Saturday, May 28, 2011

Contemplating Happiness


After two weeks of a dose of .75 ml. I started on 1.5 ml. of Mirapex. There was a return for two days of mild nausea and drowsiness, but that has passed. Yesterday I had a busy day and felt energetic with no need of a nap. I was up at 6:00 a.m. and bed at 11:30 p.m. (though I did briefly doze off watching a movie that evening). This morning I am walking well, planning to work in the garden and do household chores as much as I can on what promises to be a very warm and humid day.
            I have wanted to read a book on the brain and have begun reading Harvard psychology professor Daniel Gilbert’s, Stumbling on Happiness.

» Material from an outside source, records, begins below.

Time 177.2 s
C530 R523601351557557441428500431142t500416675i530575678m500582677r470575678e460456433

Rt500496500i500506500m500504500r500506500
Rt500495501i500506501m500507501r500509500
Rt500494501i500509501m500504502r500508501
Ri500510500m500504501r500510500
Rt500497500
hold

It’s marvelously funny while describing the complexities of the human mind. The book is quite different and even in some ways oppositional to other books I have read recently, but perhaps it melds with my new, albeit half-hearted acceptance of modern science and drugs. The Mirapex roving through my system is supposed to be honing in on my brain’s dopamine function. I am amazed that the manipulation of a tiny process in my brain that by the way, I don’t understand is producing such a dramatic difference in my life.
            I feel happier in a physical way, because at the times I am using my body it is moving more smoothly with less effort. Before the Mirapex I was feeling happy in a spiritual way, some of the time, because I was working, through meditation and other methods, on acceptance, gratitude and awareness of the present moment. But when I found myself trying to do tasks and struggling with them, I became discouraged. It’s hard to be happy when your options in life are so limited.
            I am beginning to hope that I can do some of the things in the future that I thought were unavailable. My frontal lobe, the portion of the brain that plans for the future, is enjoying imagining my prospects, though my recent training has me focusing more on happiness in the here and now.